Незаметным образом неразрешимые вопросы Зюли перешли в мечты: она уже не спрашивала «как и отчего?», она видела... Она видела Сашину девочку, худенькую, крошечную, как прачкин Ванюшка; девочка сидела в углу и умирала. Что такое умирать, Зюлька не знала, но она представляла себе что-то очень страшное, самое страшное, что могла выдумать. Девочка умирала, а Зюлька побежала к маме, упросила ее отдать бедняжке и елку, и платье с пестрым кушаком. В мыслях Зюльки что-то путалось: выходило так, что она все только хотела отдать девочке платье и елку; она хотела и вместе с тем знала, что все это еще ее, что завтра будет хорошо и весело, а девочка сидела и умирала в углу.
— Не умирай, я отдам тебе, все отдам! — шептала Зюлька. Впервые детская душа ее открывалась добру и состраданию; привычное бессознательное счастье ее уступало неведомому еще чувству, отступало, бледнело...
— Все отдам, все! — повторяла она все более горячо и убежденно. И вдруг новое чувство охватило ее всю, сжало ей горло. Глаза ее широко и удивленно раскрылись; минуту она словно прислушивалась к себе, к биению своего сердца и потом невыразимая радость переполнила ее детскую душу, и радость, и грусть, и любовь к кому-то... Зюлька быстро повернулась лицом в подушку, плечи ее задрожали, и она заплакала.
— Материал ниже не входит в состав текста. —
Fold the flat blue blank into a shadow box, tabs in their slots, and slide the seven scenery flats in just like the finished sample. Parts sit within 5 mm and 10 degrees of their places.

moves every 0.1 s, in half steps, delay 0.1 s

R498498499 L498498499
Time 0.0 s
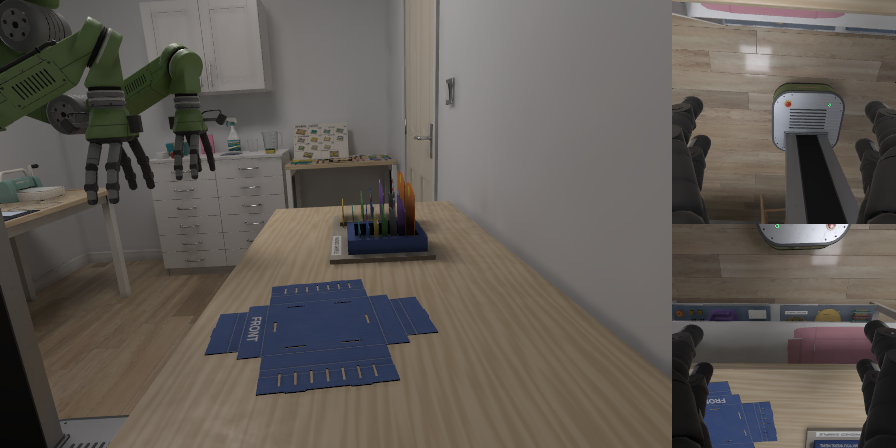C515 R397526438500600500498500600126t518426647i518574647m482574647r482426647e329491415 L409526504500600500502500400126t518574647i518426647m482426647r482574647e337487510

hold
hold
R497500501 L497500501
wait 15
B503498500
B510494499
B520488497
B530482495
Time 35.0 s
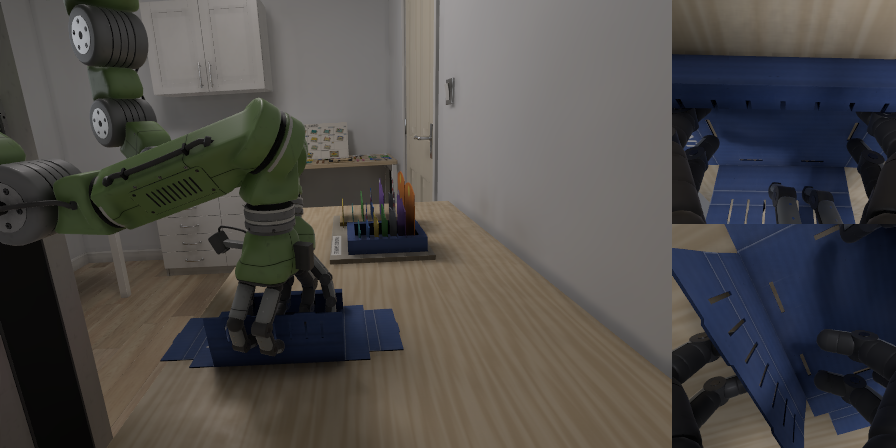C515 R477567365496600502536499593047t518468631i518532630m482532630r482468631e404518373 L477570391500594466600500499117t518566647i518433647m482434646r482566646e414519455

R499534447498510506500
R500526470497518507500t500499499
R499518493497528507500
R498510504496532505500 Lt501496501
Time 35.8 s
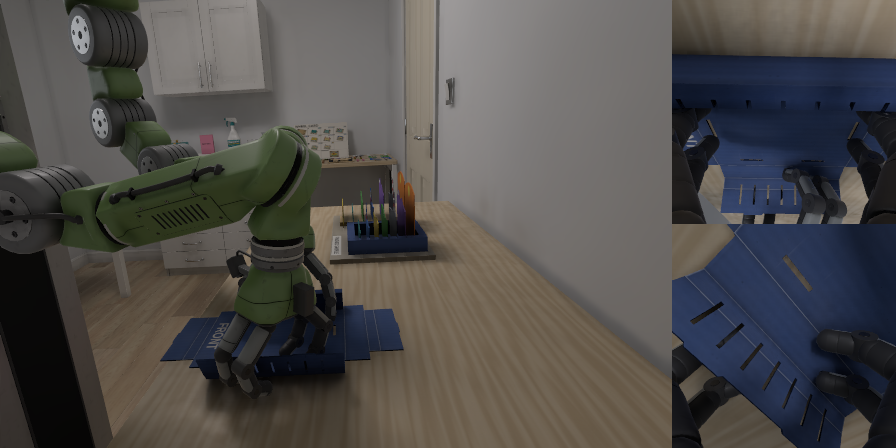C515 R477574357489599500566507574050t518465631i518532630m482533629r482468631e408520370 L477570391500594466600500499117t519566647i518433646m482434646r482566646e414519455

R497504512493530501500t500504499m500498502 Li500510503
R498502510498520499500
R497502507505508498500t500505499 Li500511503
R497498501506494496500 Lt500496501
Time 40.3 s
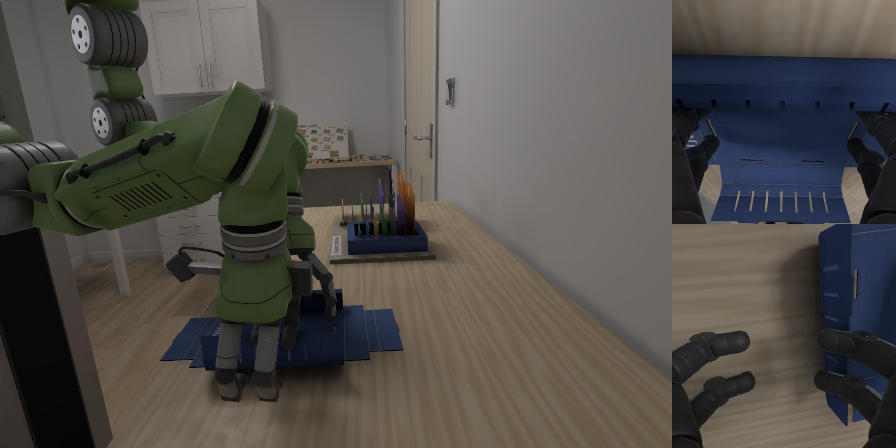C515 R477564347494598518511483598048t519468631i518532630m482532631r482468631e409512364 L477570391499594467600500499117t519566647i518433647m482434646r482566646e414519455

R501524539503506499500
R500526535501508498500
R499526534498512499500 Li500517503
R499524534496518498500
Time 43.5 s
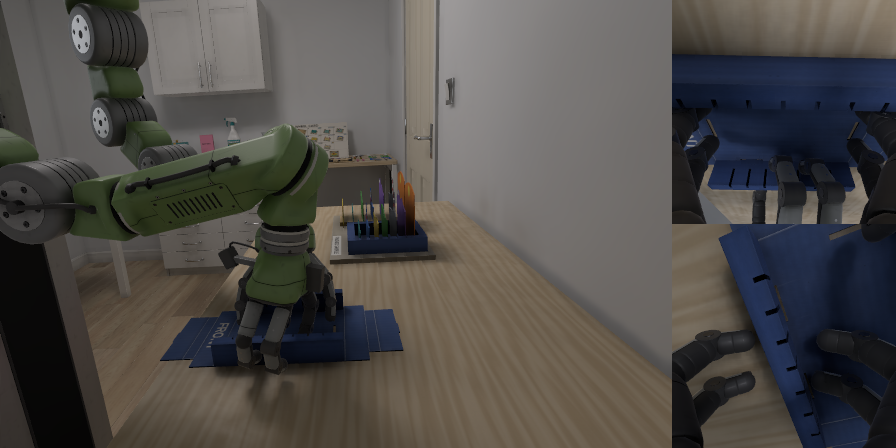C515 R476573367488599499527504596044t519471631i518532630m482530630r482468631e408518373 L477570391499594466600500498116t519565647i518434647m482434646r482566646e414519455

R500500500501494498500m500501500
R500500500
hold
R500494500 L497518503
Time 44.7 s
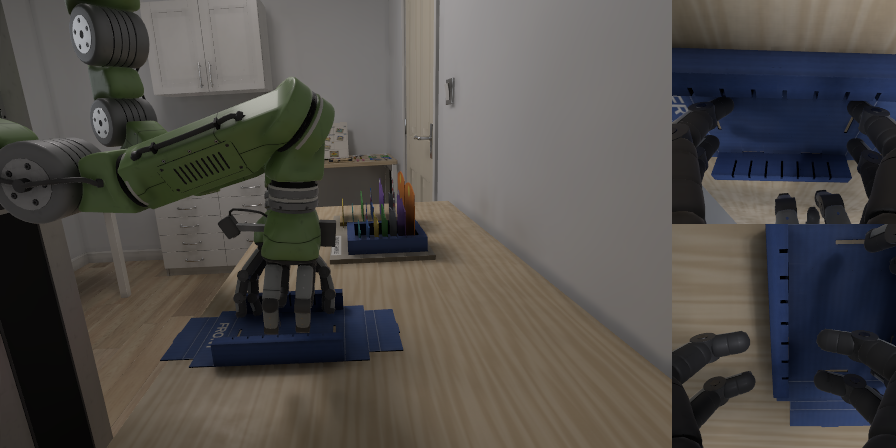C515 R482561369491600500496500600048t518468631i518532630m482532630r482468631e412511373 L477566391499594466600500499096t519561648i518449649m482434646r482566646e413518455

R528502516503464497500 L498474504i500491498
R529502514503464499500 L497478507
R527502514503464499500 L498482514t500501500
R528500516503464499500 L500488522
Она не знала еще, как жаль в пустых слезах давать исход своему дивному новому чувству.
Когда няня вернулась в детскую и убрала в комод свое варенье, она увидала открытый положек Гришиной кроватки и подошла посмотреть на своего любимца.
— Да где же это он? с нами сила Господня! — чуть не вскрикнула старушка. Она прошла к кроватке Зюльки и всплеснула руками; на подушке, вся разметавшись, крепко спала Зюля, а у ног ее, скорчившись и натянув рубашонку на поднятые коленки, сидел ее любимец и тихо улыбался во сне. Няня осторожно подняла его, обхватила руками и, прижимая к себе его теплое, плотное тельце, быстро перенесла его через комнату и уложила в кровать.
— У, баловник! — ласково ворчала она, прикрывая мальчика одеялом. — Неймется ему! за день-то-деньской не нашалился досыта.
Она вернулась к Зюльке; поправляя ей волосы, она провела рукой по ее мокрому еще от слез личику и на лице ее выразились испуг и тревога.
— С чего бы? — подумала она. — Во сне приснилось что-нибудь.
Зюля дышала тихо и ровно. Старушка скоро успокоилась. Она обвела детскую заботливым взором, потом обернулась лицом к образу.
«Христос рождается...» — громким явственным шепотом произнесла она и с трудом коснулась пола вытянутыми пальцами руки.
***
[1] Авилова Л. А. Рассказы, воспоминания. М., 1984. С. 319.
[2] Рассказ опубликован в «Женском сборнике в пользу Ялтинского попечительства о приезжих больных и больных туберкулезом из действующей армии». М., 1915.
[3] Рассказ опубликован в сборнике «Счастливец и другие рассказы» в 1896 г.
[4] Положок или положек — уменьш. от «полог», занавеска, закрывающая кровать.